Bei der Auslosung der zweiten Runde des Fußball-Kreispokals hatte der A-Kreisligist VfB Habinghorst das große Los zugelost bekommen: Der klassenhöchste im Wettbewerb verbliebene Verein, der Westfalenligist DSC Wanne-Eickel, trat am Mittwochabend in der Kampfbahn Habichthorst an.

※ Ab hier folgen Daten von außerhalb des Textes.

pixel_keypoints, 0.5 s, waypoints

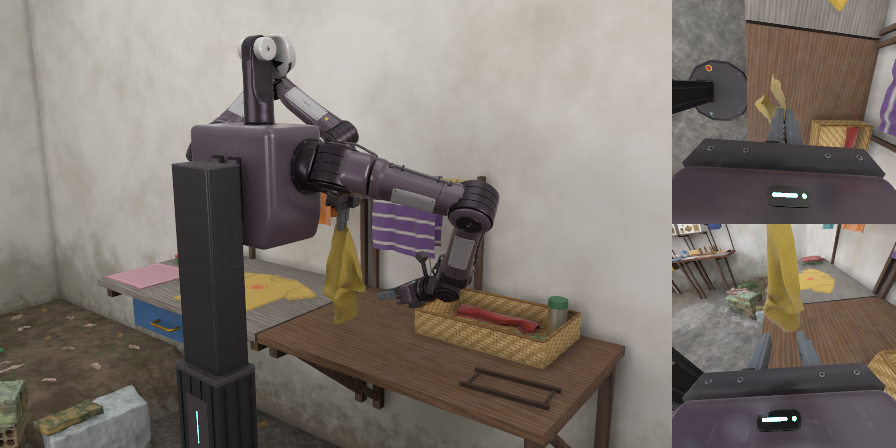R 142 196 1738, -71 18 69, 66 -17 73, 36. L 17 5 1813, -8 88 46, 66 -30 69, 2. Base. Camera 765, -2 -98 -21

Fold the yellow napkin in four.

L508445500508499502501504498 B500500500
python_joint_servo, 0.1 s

Am Ende musste der VfB eine 0:3 (0:1)-Niederlage hinnehmen, doch Marc Olschewski, Trainer der Habinghorster, war dennoch zufrieden mit der Leistung seines Teams: „Ich war an der Seitenlinie ganz entspannt und begeistert, was die Jungs gemacht haben.“

Fehler von Sebastian Michelis führt zum Rückstand

Bis zur 42. Minute hielt der VfB sogar ein 0:0, ehe Luca Robert zum 1:0 für Wanne-Eickel traf. „Unser Torwart Sebastian Michelis macht bei dem Tor leider einen Fehler, aber davor hat er gut gehalten“, so Olschewski.

Mit etwas Glück hätte auch der VfB Habinghorst in Führung gehen können, doch Sebastian Janas vergab zwei Torchancen. Im zweiten Durchgang machte der DSC dann durch Tore von Rene Michen (78.) und Nicolai Lux (81.) den Deckel drauf.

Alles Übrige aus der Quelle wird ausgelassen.